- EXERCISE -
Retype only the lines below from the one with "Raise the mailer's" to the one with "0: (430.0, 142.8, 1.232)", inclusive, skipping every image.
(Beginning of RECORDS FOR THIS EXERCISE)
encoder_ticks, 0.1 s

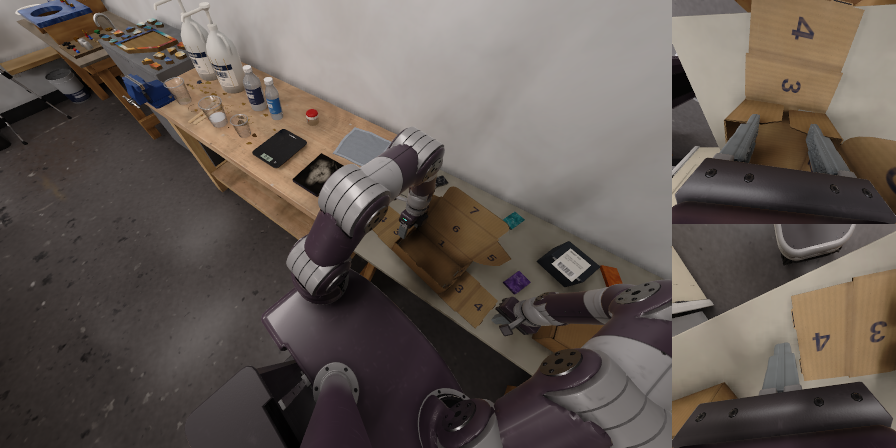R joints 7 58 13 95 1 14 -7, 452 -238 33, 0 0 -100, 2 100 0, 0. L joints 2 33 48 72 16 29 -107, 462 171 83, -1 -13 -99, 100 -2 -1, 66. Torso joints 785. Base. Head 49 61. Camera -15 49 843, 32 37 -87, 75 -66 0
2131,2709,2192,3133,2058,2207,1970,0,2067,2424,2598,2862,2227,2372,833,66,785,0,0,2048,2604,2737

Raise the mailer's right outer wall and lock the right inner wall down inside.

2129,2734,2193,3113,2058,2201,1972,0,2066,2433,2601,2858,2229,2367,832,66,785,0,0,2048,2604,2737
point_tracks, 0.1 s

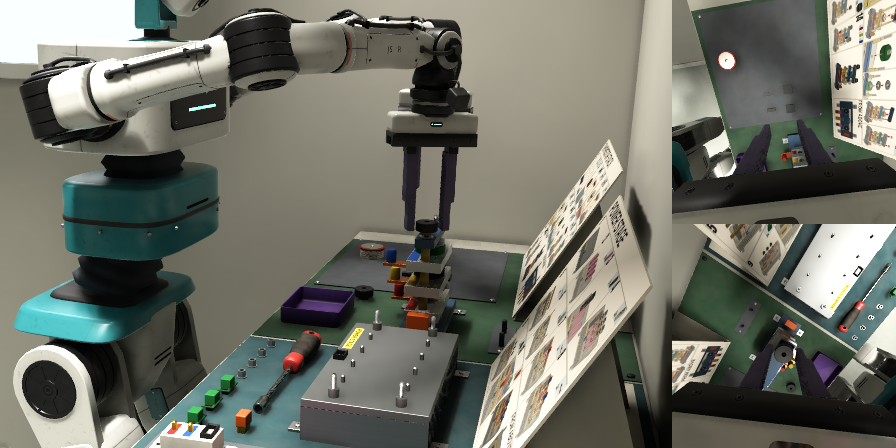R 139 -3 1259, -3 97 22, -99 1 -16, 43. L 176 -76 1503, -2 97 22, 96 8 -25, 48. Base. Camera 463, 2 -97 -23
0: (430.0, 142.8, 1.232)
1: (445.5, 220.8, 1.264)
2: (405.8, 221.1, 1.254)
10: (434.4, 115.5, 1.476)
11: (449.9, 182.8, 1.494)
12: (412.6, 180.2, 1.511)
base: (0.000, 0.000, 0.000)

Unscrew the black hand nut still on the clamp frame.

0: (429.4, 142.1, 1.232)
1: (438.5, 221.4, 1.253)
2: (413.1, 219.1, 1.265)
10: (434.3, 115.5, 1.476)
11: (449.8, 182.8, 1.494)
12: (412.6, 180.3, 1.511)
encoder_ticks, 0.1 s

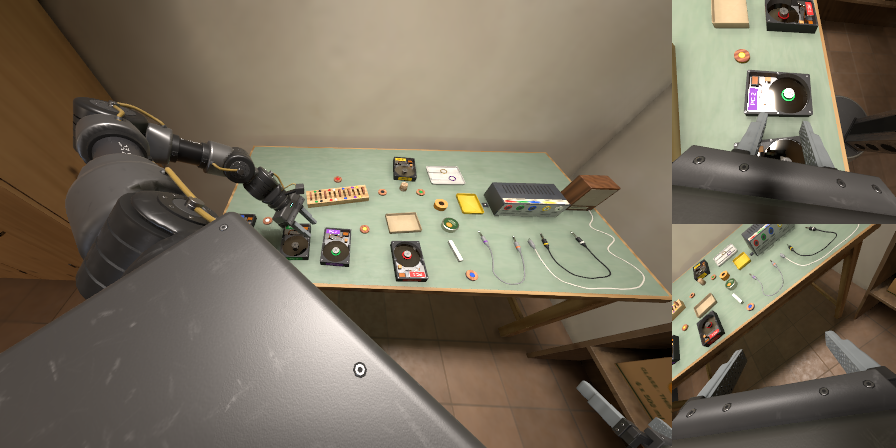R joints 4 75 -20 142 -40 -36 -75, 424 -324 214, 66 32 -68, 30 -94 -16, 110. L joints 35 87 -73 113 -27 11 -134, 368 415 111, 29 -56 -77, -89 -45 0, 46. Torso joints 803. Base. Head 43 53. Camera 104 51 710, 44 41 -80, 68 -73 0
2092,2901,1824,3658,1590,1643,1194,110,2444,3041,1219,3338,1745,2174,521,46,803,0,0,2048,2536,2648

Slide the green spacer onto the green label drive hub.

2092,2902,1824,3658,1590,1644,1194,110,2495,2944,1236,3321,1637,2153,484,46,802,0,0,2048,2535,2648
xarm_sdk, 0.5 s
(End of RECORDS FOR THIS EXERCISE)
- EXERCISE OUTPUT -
Raise the mailer's right outer wall and lock the right inner wall down inside.

2129,2734,2193,3113,2058,2201,1972,0,2066,2433,2601,2858,2229,2367,832,66,785,0,0,2048,2604,2737
point_tracks, 0.1 s

R 139 -3 1259, -3 97 22, -99 1 -16, 43. L 176 -76 1503, -2 97 22, 96 8 -25, 48. Base. Camera 463, 2 -97 -23
0: (430.0, 142.8, 1.232)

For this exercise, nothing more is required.